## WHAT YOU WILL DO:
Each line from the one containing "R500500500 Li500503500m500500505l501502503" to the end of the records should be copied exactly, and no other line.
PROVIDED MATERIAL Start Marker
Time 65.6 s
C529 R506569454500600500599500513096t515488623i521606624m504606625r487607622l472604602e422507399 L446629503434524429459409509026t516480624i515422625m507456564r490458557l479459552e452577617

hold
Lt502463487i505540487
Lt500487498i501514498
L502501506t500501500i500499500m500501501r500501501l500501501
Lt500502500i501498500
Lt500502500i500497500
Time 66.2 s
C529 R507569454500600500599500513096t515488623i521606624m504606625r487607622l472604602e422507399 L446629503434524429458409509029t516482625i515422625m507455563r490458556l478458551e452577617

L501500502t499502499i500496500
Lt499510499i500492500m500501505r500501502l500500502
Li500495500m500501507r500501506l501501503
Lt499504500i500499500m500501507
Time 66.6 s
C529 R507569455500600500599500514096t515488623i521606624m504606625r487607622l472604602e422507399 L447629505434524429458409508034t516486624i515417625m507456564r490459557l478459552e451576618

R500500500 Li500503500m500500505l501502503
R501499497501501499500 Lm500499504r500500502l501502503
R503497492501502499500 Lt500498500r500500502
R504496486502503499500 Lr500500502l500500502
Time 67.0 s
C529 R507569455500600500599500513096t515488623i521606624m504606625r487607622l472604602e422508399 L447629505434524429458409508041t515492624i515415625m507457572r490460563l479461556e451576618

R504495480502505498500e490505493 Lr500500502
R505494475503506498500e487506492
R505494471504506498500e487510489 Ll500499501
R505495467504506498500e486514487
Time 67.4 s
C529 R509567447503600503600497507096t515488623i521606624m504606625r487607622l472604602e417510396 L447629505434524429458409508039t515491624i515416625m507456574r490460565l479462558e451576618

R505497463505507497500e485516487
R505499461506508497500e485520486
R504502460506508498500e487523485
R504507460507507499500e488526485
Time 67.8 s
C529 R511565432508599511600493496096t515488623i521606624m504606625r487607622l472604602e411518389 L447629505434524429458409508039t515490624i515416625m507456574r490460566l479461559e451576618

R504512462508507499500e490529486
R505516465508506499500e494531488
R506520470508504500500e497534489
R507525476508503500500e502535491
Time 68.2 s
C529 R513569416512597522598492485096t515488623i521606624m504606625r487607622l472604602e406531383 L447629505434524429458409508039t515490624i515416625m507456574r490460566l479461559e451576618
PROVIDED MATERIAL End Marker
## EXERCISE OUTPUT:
R500500500 Li500503500m500500505l501502503
R501499497501501499500 Lm500499504r500500502l501502503
R503497492501502499500 Lt500498500r500500502
R504496486502503499500 Lr500500502l500500502
Time 67.0 s
C529 R507569455500600500599500513096t515488623i521606624m504606625r487607622l472604602e422508399 L447629505434524429458409508041t515492624i515415625m507457572r490460563l479461556e451576618

R504495480502505498500e490505493 Lr500500502
R505494475503506498500e487506492
R505494471504506498500e487510489 Ll500499501
R505495467504506498500e486514487
Time 67.4 s
C529 R509567447503600503600497507096t515488623i521606624m504606625r487607622l472604602e417510396 L447629505434524429458409508039t515491624i515416625m507456574r490460565l479462558e451576618

R505497463505507497500e485516487
R505499461506508497500e485520486
R504502460506508498500e487523485
R504507460507507499500e488526485
Time 67.8 s
C529 R511565432508599511600493496096t515488623i521606624m504606625r487607622l472604602e411518389 L447629505434524429458409508039t515490624i515416625m507456574r490460566l479461559e451576618

R504512462508507499500e490529486
R505516465508506499500e494531488
R506520470508504500500e497534489
R507525476508503500500e502535491
Time 68.2 s
C529 R513569416512597522598492485096t515488623i521606624m504606625r487607622l472604602e406531383 L447629505434524429458409508039t515490624i515416625m507456574r490460566l479461559e451576618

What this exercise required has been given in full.